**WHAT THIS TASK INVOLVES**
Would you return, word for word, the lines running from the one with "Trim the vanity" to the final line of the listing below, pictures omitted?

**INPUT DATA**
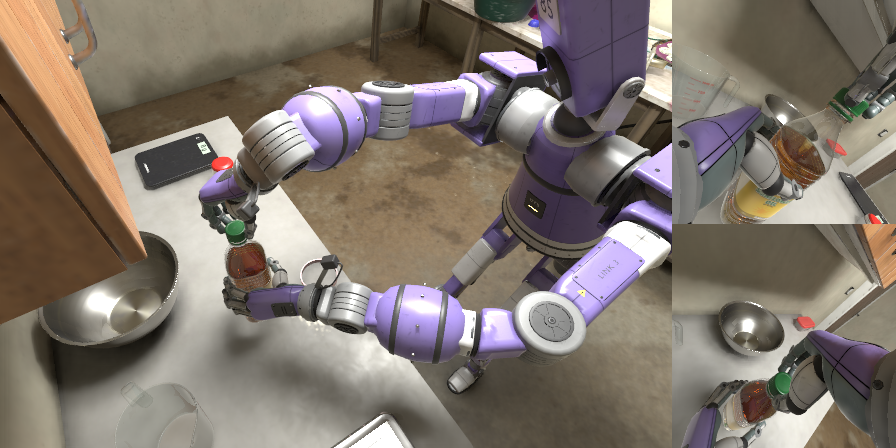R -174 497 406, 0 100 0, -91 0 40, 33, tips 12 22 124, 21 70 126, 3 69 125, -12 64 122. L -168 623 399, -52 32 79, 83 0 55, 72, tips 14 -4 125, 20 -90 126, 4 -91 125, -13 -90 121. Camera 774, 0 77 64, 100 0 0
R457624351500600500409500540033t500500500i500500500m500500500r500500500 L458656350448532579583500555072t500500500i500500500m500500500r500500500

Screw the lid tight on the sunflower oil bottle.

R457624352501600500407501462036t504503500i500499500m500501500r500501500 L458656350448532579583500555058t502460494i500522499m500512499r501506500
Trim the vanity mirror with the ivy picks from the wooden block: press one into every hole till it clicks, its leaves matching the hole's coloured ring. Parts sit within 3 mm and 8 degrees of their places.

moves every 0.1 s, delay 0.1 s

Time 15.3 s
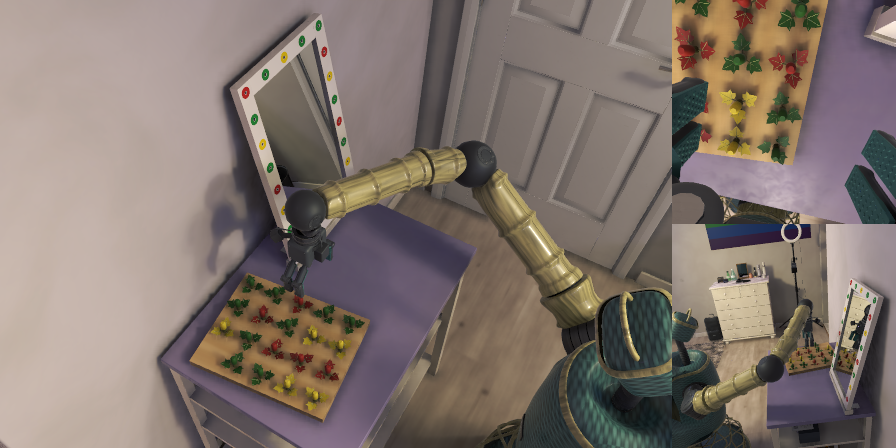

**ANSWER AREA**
Trim the vanity mirror with the ivy picks from the wooden block: press one into every hole till it clicks, its leaves matching the hole's coloured ring. Parts sit within 3 mm and 8 degrees of their places.

moves every 0.1 s, delay 0.1 s

Time 15.3 s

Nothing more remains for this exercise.